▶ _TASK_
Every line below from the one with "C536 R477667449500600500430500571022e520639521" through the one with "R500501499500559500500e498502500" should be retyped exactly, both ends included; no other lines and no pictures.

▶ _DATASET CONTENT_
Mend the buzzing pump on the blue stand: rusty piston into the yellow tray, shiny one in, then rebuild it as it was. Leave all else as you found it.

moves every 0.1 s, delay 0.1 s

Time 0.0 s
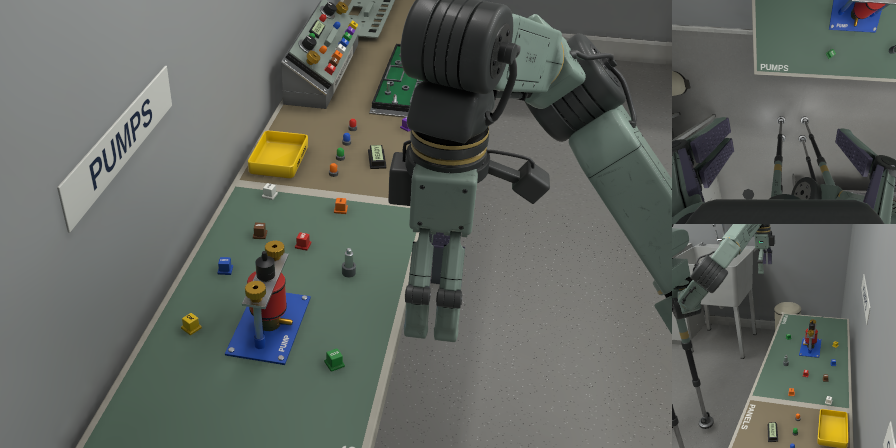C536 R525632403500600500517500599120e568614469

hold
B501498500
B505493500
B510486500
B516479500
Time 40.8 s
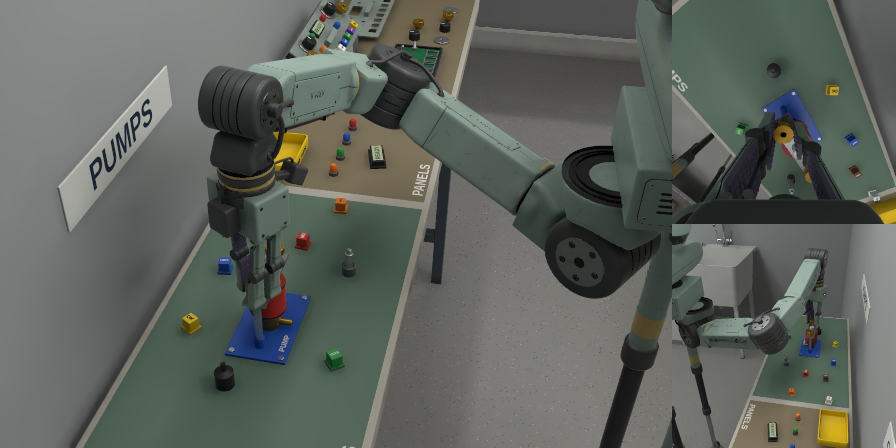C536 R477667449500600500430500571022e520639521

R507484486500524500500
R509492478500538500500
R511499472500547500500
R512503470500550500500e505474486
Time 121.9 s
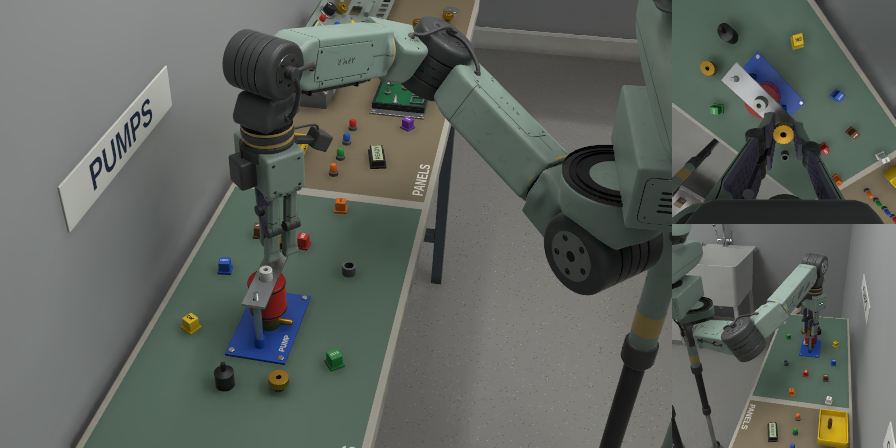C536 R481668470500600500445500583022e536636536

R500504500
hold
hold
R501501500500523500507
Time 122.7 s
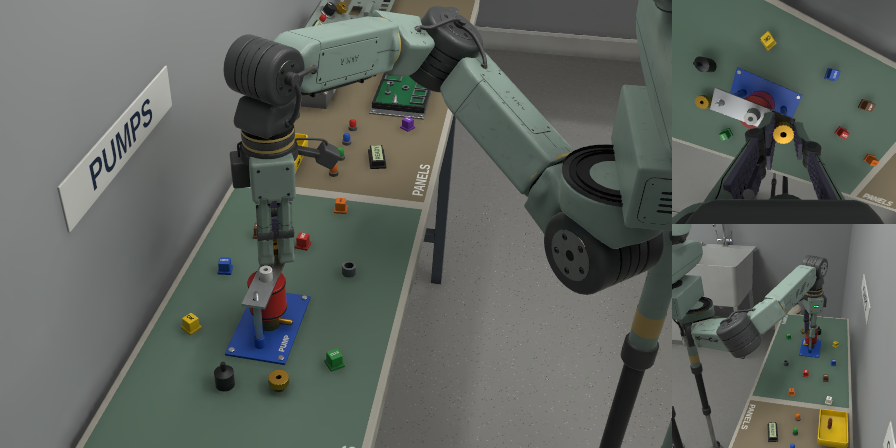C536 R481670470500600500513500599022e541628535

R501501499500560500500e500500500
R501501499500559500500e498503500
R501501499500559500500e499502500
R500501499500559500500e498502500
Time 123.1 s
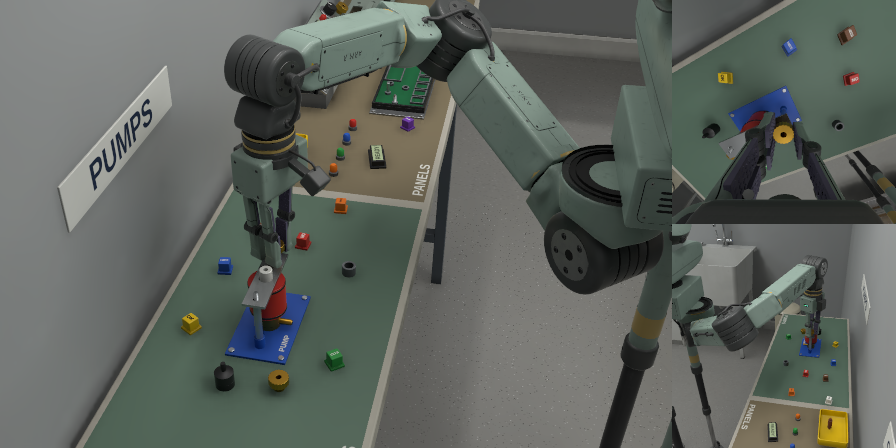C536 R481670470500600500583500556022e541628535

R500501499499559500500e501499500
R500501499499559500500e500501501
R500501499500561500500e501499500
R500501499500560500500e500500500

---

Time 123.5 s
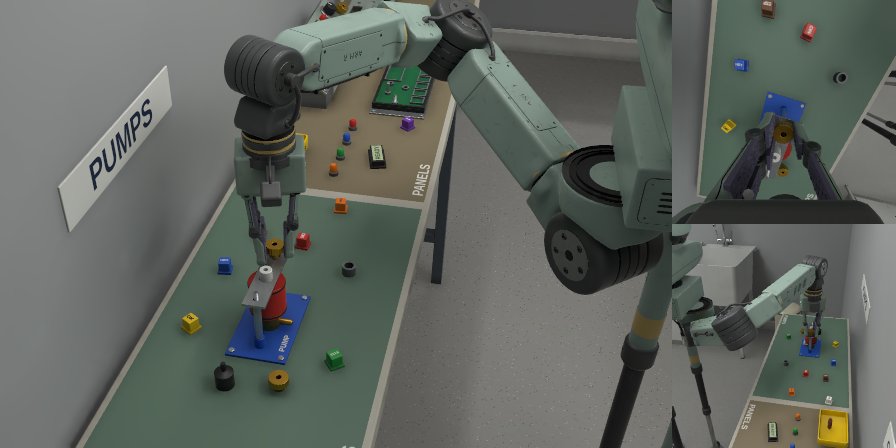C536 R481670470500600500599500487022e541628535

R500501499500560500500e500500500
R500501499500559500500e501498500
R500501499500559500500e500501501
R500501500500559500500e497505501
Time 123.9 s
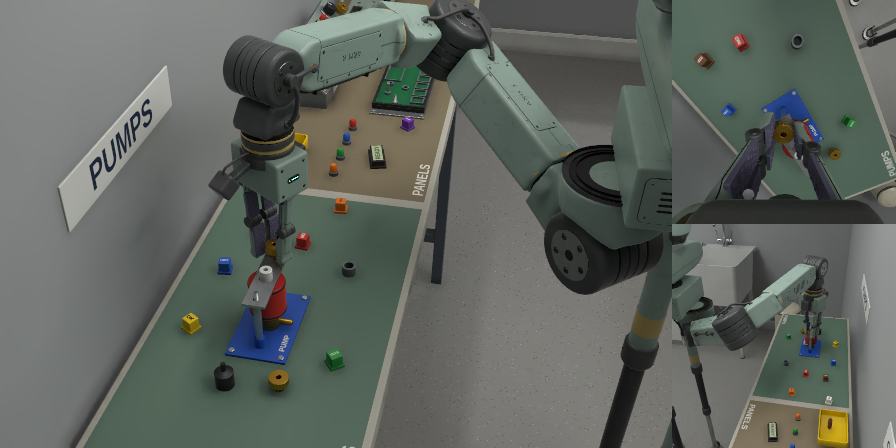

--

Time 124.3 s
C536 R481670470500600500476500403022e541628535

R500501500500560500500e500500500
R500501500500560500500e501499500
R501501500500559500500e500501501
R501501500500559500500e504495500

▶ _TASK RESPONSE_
C536 R477667449500600500430500571022e520639521

R507484486500524500500
R509492478500538500500
R511499472500547500500
R512503470500550500500e505474486
Time 121.9 s
C536 R481668470500600500445500583022e536636536

R500504500
hold
hold
R501501500500523500507
Time 122.7 s
C536 R481670470500600500513500599022e541628535

R501501499500560500500e500500500
R501501499500559500500e498503500
R501501499500559500500e499502500
R500501499500559500500e498502500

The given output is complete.